Sampling schemes must be considered because variations across space and time are unavoidable in most surveillance programs. Elucidating how that variation affects phylodynamic inferences and identifying optimal sampling strategies are critical for the larger community. Finally, numerous phylogenetic-based statistical models exist to conduct those analyses (10,13,14); however, our knowledge of how those programs perform on potentially biased or nonrepresentative datasets is limited. In addition to accuracy, computational efficiency and sustainability should be considered as genomic datasets continue to grow and require accurate and fast inferences to provide actionable insights. Large-scale multipathogen investigations are needed to compare the computational complexity, sensitivity, and specificity of phylodynamic estimates across sampling schemes, including genomic sequence subsampling and the creation of periods with increased or decreased sequencing efforts. Those analyses should benchmark findings across several phylogenetic-based statistical models and compare results to existing measures, including statistically modeled cases, because those analyses will enable the scientific and public health communities to precisely identify when phylodynamic inferences provide actionable intelligence.

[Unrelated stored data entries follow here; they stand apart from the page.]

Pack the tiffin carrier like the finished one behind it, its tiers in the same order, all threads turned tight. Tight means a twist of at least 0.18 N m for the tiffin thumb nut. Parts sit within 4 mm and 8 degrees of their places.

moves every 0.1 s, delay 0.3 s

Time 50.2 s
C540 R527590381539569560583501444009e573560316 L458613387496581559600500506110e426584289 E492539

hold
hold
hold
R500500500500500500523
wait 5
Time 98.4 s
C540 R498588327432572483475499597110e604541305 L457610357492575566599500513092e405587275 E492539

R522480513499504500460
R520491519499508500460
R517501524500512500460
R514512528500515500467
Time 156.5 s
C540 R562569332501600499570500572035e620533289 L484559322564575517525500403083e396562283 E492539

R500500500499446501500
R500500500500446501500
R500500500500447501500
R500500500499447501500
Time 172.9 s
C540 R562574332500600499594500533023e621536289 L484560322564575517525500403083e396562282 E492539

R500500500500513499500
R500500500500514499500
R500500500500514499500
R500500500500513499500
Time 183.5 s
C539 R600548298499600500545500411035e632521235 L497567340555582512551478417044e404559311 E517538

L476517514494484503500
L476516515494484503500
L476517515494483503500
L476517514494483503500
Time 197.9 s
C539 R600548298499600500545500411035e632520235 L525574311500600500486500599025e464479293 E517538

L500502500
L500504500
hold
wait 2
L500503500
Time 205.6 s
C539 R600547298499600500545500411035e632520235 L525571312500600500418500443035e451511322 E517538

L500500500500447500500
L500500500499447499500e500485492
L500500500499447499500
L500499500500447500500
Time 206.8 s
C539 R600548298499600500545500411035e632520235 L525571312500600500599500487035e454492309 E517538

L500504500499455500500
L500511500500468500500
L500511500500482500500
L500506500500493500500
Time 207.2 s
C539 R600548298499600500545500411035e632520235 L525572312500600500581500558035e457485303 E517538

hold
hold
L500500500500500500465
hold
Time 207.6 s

In summary, genomic epidemiology will continue to transform the public health and outbreak response landscape and highlight the advantages of pathogen intelligence gathering. We have the ability and responsibility to further apply genomic principles to the public health world. That expansion of principles should involve well-characterized methods, which requires applied multidisciplinary investigations across pathogen systems and integration of real-world biases into their assessments.
Mr. Porter is a research associate at the Translational Genomics Research Institute’s Pathogen & Microbiome Division. His research focuses on utilizing genomics to elucidate how pathogens move across space and time.